History foretells more pain for banks.

All of a sudden financials are now the place to be for the bulls. With Dick Bove's pronouncement of the bottom last week and Barron's positive article over the weekend the "all clear" signal has clearly been sounded.

And on the surface there is plenty of good reason: a crisis averted with the successful "coordinated" rescue of Bear Stearns (BSC) (and with an unprecedented upward re-pricing of the deal, no less), an additional 75 basis point cut from the Federal Reserve, an additional $200 billion from the Fed available to investment banks (in addition to commercial banks), looser capital requirements for Freddie Mac (FRE) and Fannie Mae (FNM), additional mortgage capacity by the Federal Home Loan Bank System and even lower commodity prices. All these are positives for the financial services sector.

But after looking at the bounce for many financial services stocks since last week, I also find myself hard pressed to get excited as a bull. Fannie and Freddie are both up over 50% and most other "distressed" names are up at least 20% from Tuesday.

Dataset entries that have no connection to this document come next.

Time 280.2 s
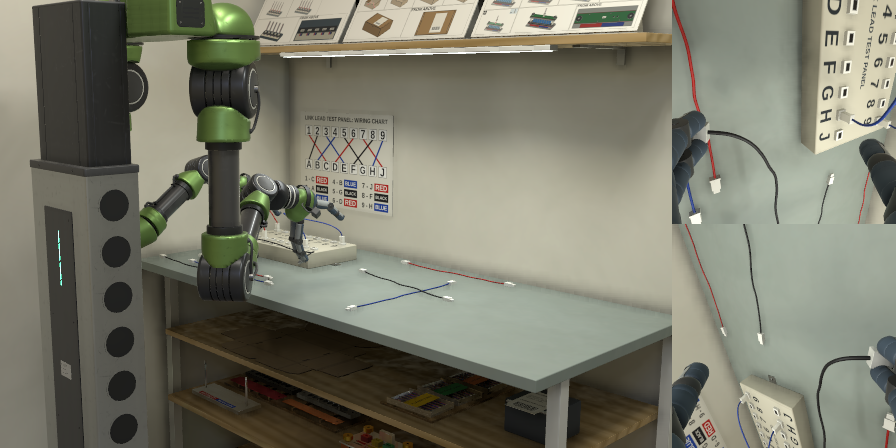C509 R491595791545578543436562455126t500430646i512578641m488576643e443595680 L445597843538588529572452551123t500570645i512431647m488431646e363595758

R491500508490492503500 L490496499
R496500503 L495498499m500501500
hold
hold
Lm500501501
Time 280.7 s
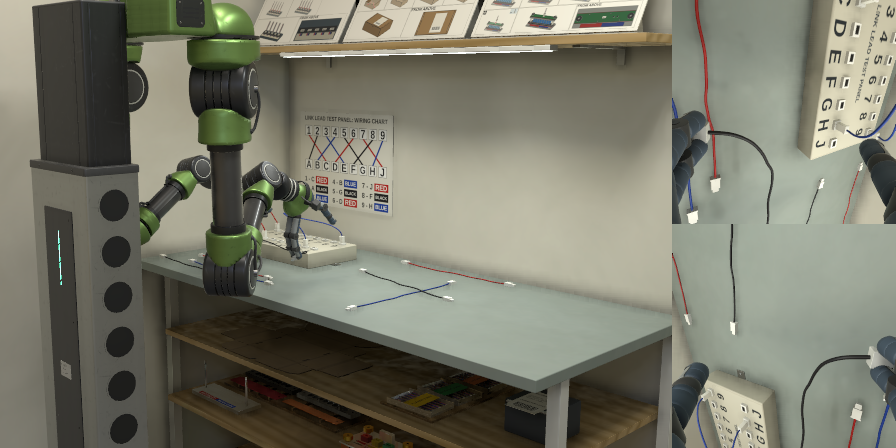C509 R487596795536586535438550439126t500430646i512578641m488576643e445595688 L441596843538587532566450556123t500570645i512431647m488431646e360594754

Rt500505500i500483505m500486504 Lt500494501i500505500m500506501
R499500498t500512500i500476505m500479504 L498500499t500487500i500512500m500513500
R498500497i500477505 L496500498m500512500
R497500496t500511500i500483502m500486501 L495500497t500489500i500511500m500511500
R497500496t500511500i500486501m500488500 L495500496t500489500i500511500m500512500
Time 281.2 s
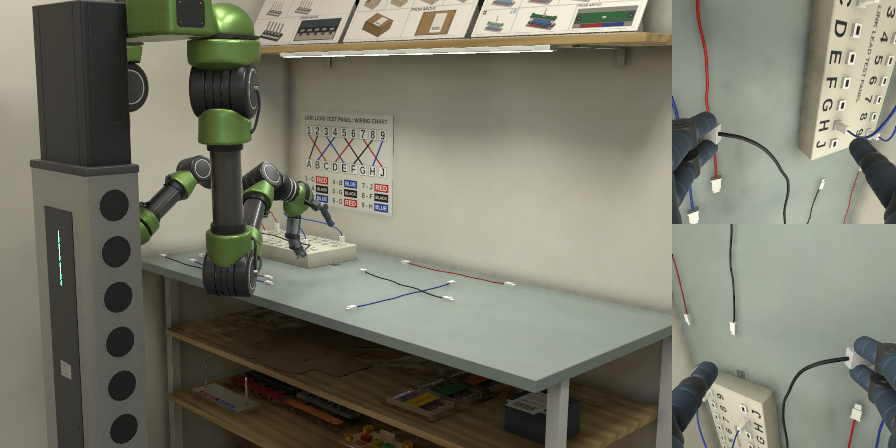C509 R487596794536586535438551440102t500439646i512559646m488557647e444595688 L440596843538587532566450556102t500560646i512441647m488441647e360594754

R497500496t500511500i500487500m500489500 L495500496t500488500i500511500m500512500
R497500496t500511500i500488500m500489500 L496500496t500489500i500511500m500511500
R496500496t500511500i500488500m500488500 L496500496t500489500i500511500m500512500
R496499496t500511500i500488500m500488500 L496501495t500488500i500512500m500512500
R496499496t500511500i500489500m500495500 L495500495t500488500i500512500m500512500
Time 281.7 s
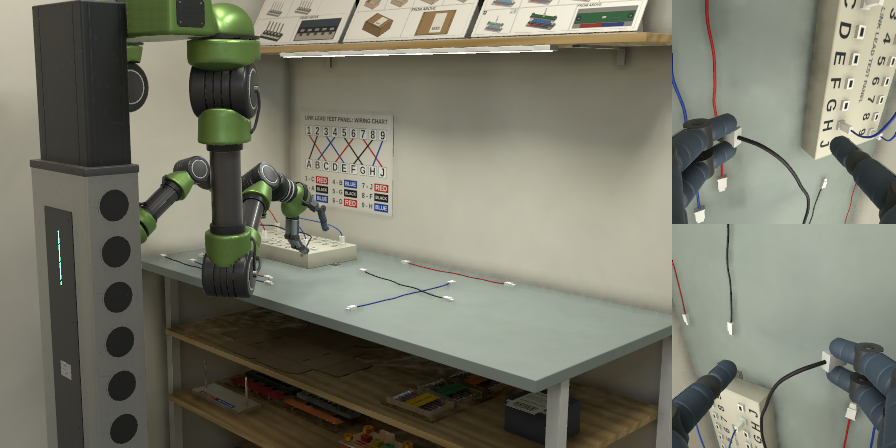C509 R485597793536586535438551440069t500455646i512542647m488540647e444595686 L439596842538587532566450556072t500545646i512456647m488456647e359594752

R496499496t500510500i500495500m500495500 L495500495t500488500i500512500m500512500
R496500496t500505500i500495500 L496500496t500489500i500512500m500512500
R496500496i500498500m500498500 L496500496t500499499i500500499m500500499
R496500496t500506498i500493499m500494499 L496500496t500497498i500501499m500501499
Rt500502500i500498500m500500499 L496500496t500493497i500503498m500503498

So I'm left with the proverbial $64,000 question of "Was last week 'A' bottom or 'The' bottom for financials?"

At the risk of being viewed as a perma-bear, and recognizing that financials are likely to continue to move higher this week, let me offer a couple of cautious reminders on the sector.

First, if this were the bottom, other than "events" like Long Term Capital Management, it would be the fastest bottom to occur in modern economic history. Heck, the last time I checked, economists hadn't even agreed that we are in a recession. And now, we're declaring "the bottom"?!

Second, at the worst last week, the S&P 500 financials had a valuation of about 1.3 times book. While well below last year's highs, history suggests that financials bottom below book value.

Third, history also suggests that bottoms don't happen when the first bank fails. True, the easy money has been made for the bears at this point, but a review of the past reveals that there is still plenty of opportunity. As Merrill Lynch's banking analysts recently pointed out, during the 1989-1991 recession approximately 25% of their universe disappeared, and the tally for this recession is still less than 7%.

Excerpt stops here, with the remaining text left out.